Whole Cannabis Flower Relieves Pain More Than Other Weed Products, Study Shows

[Canniseur: I tried whole flower for pain relief and I can state that it works. Cannabis flower knocks out the pain out with the first toke. It was amazing. The only problem I found is that it only lasts about 1/2 hour or so and then you have to dose again. What a terrible thing to have to do. Not.]

A new study reports that whole cannabis flower offers more pain relief than other medical marijuana products, adding to a growing body of evidence suggesting that THC-rich whole flower can be more medically effective than isolated cannabinoids.

The study, published in last month’s Complementary Therapies in Medicine journal, used data from the Releaf mobile app, which was designed to let users keep track of their symptoms before, during, and after using medical marijuana. This app, which was created by three of the study’s co-authors, collected data from 2,987 people between June 2016 and October 2018.

Researchers from the University of New Mexico used this dataset, which they refer to as “the largest database of real-time cannabis administration sessions in the US,” to view over 20,513 user-reported medical marijuana sessions.

In the app, patients are able to report the effects of individual medical marijuana products on five different pain categories: musculoskeletal, gastrointestinal, nerve, headache-related, or non-specified pain. Releaf allows users to rank the effectiveness of each product’s pain relief on a scale of one to ten.

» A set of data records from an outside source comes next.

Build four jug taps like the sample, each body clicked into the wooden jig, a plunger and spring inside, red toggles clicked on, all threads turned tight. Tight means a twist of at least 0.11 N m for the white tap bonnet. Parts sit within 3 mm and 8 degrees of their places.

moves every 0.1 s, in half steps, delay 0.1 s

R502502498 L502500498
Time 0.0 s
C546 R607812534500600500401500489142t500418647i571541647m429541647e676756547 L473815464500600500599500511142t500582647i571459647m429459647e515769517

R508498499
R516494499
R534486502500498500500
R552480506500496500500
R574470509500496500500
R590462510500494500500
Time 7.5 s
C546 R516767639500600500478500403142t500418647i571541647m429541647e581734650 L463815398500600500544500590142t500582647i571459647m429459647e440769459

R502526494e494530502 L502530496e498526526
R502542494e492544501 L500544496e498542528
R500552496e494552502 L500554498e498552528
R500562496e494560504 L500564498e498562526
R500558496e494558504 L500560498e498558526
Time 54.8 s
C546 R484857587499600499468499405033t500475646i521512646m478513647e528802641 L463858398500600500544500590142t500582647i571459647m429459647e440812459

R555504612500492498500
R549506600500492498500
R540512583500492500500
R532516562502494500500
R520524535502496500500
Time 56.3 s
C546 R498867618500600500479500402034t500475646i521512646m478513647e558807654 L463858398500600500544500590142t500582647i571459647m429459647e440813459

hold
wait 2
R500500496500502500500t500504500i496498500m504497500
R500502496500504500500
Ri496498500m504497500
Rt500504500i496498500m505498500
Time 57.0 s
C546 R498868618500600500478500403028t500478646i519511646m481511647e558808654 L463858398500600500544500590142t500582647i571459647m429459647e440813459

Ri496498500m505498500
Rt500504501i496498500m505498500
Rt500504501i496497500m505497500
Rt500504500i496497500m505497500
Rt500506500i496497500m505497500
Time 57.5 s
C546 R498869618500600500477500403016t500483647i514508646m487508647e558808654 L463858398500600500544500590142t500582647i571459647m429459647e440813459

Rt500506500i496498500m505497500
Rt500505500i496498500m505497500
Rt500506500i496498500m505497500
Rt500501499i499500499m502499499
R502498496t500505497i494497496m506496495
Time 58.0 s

On average, users reported their initial pain levels at 5.87 out of 10. After using medical marijuana, users reported that their pain levels dropped to an average of 2.77 — a decrease of 3.1 points.

“Perhaps the most surprising result is just how widespread relief was with symptom relief reported in about 95 percent of cannabis administration sessions and across a wide variety of different types of pain,” said Xiaoxue Li, the lead author of the study, in a statement.

Broken down by type of cannabis product, researchers discovered that “consumption of whole, natural cannabis flower was associated with greater anesthetic potential than were most other types of products.”

Concentrates and topicals provided similar relief to whole flower, but edibles, pills, and tinctures ultimately showed to be less effective. Concentrates were associated with higher levels of side effects than other kinds of products, however, possibly due to the inclusion of solvents or other additives.

“Cannabis likely has numerous constituents that possess analgesic properties beyond THC, including terpenes and flavonoids, which likely act synergistically for people that use whole dried cannabis flower,” said Jacob Miguel Vigil, another of the study’s lead authors, in a statement.

The data also revealed that patients suffering from muscle, headache, or non-specified pain experienced greater relief when using high-THC products. Patients suffering from gastrointestinal pain did better with lower levels of THC. And even though the popularity of CBD-infused products has been growing like wildfire over the past few years, researchers found that this cannabinoid provided little pain relief.

“Our results confirm that cannabis use is a relatively safe and effective medication for alleviating pain, and that is the most important message to learn from our results,” Vigil concluded. “It can only benefit the public for people to be able to responsibly weigh the true risks and benefits of their pain medication choices, and when given this opportunity, I’ve seen numerous chronic pain patients substitute away from opioid use, among many other classes of medications, in favor of medical cannabis.”

This research underscores the pressing need to do away with federal prohibition laws that prevent the widespread use of this medicine.

“Even just rescheduling cannabis from Schedule I to Schedule II, i.e., classifying it with fentanyl, oxycodone, and cocaine rather than heroin and ecstasy, could dramatically improve our ability to conduct research, ” said co-author Sarah Stith in a statement. “It would require the DEA to recognize that accepted medical uses for cannabis exist, as clearly evidenced by our results and the flourishing medical cannabis programs in the majority of US states.”